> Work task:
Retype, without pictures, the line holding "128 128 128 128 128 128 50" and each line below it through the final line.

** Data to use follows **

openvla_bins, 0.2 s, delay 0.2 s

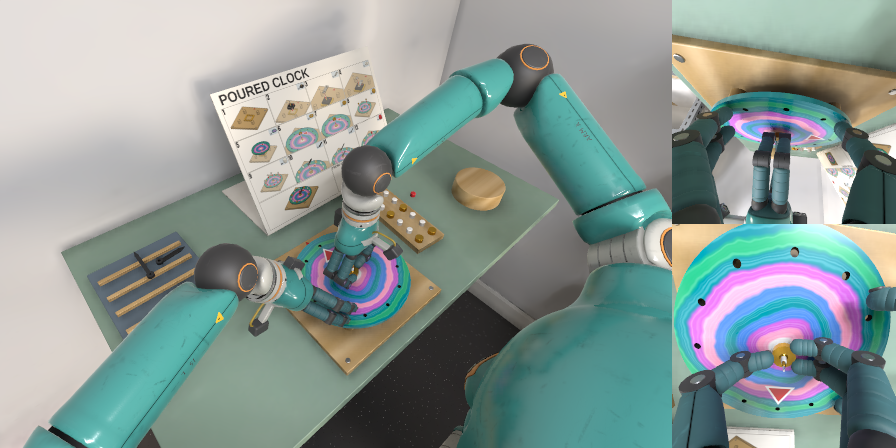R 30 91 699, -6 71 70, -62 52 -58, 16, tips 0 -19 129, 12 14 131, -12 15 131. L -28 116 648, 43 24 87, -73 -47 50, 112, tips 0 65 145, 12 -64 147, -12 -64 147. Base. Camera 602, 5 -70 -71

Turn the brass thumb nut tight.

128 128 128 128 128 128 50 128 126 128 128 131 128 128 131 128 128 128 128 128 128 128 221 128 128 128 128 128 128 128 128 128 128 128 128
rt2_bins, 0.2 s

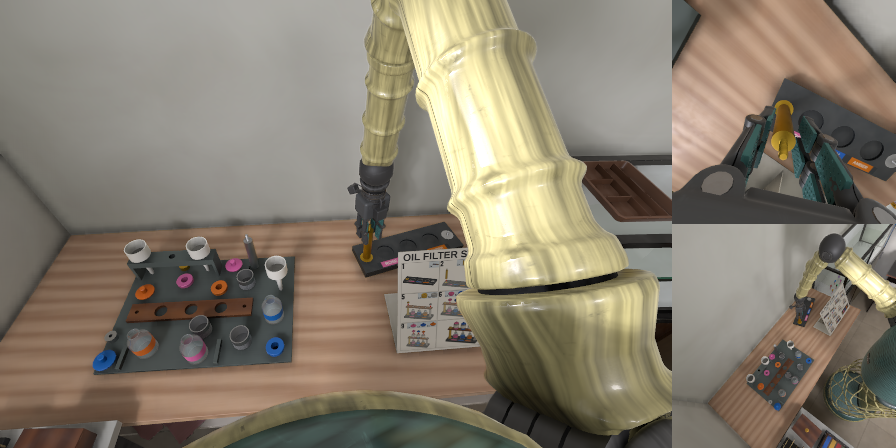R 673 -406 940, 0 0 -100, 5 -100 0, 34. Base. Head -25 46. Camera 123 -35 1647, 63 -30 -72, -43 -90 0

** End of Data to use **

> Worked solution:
128 128 128 128 128 128 50 128 126 128 128 131 128 128 131 128 128 128 128 128 128 128 221 128 128 128 128 128 128 128 128 128 128 128 128
rt2_bins, 0.2 s

R 673 -406 940, 0 0 -100, 5 -100 0, 34. Base. Head -25 46. Camera 123 -35 1647, 63 -30 -72, -43 -90 0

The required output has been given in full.